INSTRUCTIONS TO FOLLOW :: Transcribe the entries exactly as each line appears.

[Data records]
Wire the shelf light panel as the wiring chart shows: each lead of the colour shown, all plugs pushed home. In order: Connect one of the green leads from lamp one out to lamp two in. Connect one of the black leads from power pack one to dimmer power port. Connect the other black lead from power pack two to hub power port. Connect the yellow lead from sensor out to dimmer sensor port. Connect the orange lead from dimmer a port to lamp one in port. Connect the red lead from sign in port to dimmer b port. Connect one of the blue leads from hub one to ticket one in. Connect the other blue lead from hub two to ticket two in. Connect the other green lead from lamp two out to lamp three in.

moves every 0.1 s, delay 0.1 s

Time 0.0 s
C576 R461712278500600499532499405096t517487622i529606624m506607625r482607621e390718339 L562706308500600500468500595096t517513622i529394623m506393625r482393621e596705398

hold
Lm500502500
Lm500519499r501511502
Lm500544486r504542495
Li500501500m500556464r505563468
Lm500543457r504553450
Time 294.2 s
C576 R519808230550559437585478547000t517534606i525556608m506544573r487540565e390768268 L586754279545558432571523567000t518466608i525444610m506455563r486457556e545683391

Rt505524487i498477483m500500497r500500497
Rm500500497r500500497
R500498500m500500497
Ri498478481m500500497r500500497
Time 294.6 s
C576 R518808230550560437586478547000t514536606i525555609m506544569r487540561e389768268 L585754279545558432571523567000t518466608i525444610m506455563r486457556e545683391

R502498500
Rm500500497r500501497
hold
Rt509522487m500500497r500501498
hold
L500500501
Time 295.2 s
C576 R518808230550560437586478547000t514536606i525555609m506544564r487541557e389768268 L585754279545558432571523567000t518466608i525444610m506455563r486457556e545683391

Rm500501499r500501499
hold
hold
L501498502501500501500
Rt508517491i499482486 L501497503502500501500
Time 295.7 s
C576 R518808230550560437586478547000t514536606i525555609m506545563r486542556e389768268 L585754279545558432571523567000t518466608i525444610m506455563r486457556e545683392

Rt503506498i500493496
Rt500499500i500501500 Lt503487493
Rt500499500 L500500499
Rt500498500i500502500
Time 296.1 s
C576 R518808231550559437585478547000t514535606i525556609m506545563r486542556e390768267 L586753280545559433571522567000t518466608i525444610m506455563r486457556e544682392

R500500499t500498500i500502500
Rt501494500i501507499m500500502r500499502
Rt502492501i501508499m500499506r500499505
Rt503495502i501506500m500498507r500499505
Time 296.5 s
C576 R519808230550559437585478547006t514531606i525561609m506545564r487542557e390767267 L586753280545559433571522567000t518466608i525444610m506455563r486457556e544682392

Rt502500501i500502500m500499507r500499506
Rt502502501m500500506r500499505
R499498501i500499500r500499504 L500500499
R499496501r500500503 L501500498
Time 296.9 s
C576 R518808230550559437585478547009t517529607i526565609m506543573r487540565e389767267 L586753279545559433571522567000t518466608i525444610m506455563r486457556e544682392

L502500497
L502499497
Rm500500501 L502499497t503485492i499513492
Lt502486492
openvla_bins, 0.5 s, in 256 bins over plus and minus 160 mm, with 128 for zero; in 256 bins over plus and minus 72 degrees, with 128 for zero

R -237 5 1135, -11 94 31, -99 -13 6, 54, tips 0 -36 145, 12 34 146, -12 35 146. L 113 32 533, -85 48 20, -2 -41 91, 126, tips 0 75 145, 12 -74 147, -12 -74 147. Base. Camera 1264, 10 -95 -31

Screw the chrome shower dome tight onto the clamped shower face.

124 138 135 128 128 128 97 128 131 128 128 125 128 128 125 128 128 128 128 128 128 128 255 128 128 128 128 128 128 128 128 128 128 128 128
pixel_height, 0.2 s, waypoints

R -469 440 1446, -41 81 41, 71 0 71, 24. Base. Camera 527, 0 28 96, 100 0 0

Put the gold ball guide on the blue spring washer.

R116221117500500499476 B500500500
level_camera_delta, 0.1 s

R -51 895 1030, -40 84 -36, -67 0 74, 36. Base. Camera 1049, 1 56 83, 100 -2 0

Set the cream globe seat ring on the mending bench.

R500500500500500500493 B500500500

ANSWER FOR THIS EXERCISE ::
Wire the shelf light panel as the wiring chart shows: each lead of the colour shown, all plugs pushed home. In order: Connect one of the green leads from lamp one out to lamp two in. Connect one of the black leads from power pack one to dimmer power port. Connect the other black lead from power pack two to hub power port. Connect the yellow lead from sensor out to dimmer sensor port. Connect the orange lead from dimmer a port to lamp one in port. Connect the red lead from sign in port to dimmer b port. Connect one of the blue leads from hub one to ticket one in. Connect the other blue lead from hub two to ticket two in. Connect the other green lead from lamp two out to lamp three in.

moves every 0.1 s, delay 0.1 s

Time 0.0 s
C576 R461712278500600499532499405096t517487622i529606624m506607625r482607621e390718339 L562706308500600500468500595096t517513622i529394623m506393625r482393621e596705398

hold
Lm500502500
Lm500519499r501511502
Lm500544486r504542495
Li500501500m500556464r505563468
Lm500543457r504553450
Time 294.2 s
C576 R519808230550559437585478547000t517534606i525556608m506544573r487540565e390768268 L586754279545558432571523567000t518466608i525444610m506455563r486457556e545683391

Rt505524487i498477483m500500497r500500497
Rm500500497r500500497
R500498500m500500497
Ri498478481m500500497r500500497
Time 294.6 s
C576 R518808230550560437586478547000t514536606i525555609m506544569r487540561e389768268 L585754279545558432571523567000t518466608i525444610m506455563r486457556e545683391

R502498500
Rm500500497r500501497
hold
Rt509522487m500500497r500501498
hold
L500500501
Time 295.2 s
C576 R518808230550560437586478547000t514536606i525555609m506544564r487541557e389768268 L585754279545558432571523567000t518466608i525444610m506455563r486457556e545683391

Rm500501499r500501499
hold
hold
L501498502501500501500
Rt508517491i499482486 L501497503502500501500
Time 295.7 s
C576 R518808230550560437586478547000t514536606i525555609m506545563r486542556e389768268 L585754279545558432571523567000t518466608i525444610m506455563r486457556e545683392

Rt503506498i500493496
Rt500499500i500501500 Lt503487493
Rt500499500 L500500499
Rt500498500i500502500
Time 296.1 s
C576 R518808231550559437585478547000t514535606i525556609m506545563r486542556e390768267 L586753280545559433571522567000t518466608i525444610m506455563r486457556e544682392

R500500499t500498500i500502500
Rt501494500i501507499m500500502r500499502
Rt502492501i501508499m500499506r500499505
Rt503495502i501506500m500498507r500499505
Time 296.5 s
C576 R519808230550559437585478547006t514531606i525561609m506545564r487542557e390767267 L586753280545559433571522567000t518466608i525444610m506455563r486457556e544682392

Rt502500501i500502500m500499507r500499506
Rt502502501m500500506r500499505
R499498501i500499500r500499504 L500500499
R499496501r500500503 L501500498
Time 296.9 s
C576 R518808230550559437585478547009t517529607i526565609m506543573r487540565e389767267 L586753279545559433571522567000t518466608i525444610m506455563r486457556e544682392

L502500497
L502499497
Rm500500501 L502499497t503485492i499513492
Lt502486492
openvla_bins, 0.5 s, in 256 bins over plus and minus 160 mm, with 128 for zero; in 256 bins over plus and minus 72 degrees, with 128 for zero

R -237 5 1135, -11 94 31, -99 -13 6, 54, tips 0 -36 145, 12 34 146, -12 35 146. L 113 32 533, -85 48 20, -2 -41 91, 126, tips 0 75 145, 12 -74 147, -12 -74 147. Base. Camera 1264, 10 -95 -31

Screw the chrome shower dome tight onto the clamped shower face.

124 138 135 128 128 128 97 128 131 128 128 125 128 128 125 128 128 128 128 128 128 128 255 128 128 128 128 128 128 128 128 128 128 128 128
pixel_height, 0.2 s, waypoints

R -469 440 1446, -41 81 41, 71 0 71, 24. Base. Camera 527, 0 28 96, 100 0 0

Put the gold ball guide on the blue spring washer.

R116221117500500499476 B500500500
level_camera_delta, 0.1 s

R -51 895 1030, -40 84 -36, -67 0 74, 36. Base. Camera 1049, 1 56 83, 100 -2 0

Set the cream globe seat ring on the mending bench.

R500500500500500500493 B500500500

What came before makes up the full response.